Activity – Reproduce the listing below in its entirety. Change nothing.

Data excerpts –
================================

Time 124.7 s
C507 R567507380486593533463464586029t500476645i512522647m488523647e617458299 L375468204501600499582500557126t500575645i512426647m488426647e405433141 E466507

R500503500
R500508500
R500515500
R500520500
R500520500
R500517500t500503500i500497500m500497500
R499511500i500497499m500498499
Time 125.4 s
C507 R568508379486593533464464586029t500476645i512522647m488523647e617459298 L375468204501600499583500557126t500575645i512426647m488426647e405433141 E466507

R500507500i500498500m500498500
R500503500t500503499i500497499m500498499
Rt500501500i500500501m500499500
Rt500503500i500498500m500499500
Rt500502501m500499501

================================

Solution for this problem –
Time 124.7 s
C507 R567507380486593533463464586029t500476645i512522647m488523647e617458299 L375468204501600499582500557126t500575645i512426647m488426647e405433141 E466507

R500503500
R500508500
R500515500
R500520500
R500520500
R500517500t500503500i500497500m500497500
R499511500i500497499m500498499
Time 125.4 s
C507 R568508379486593533464464586029t500476645i512522647m488523647e617459298 L375468204501600499583500557126t500575645i512426647m488426647e405433141 E466507

R500507500i500498500m500498500
R500503500t500503499i500497499m500498499
Rt500501500i500500501m500499500
Rt500503500i500498500m500499500
Rt500502501m500499501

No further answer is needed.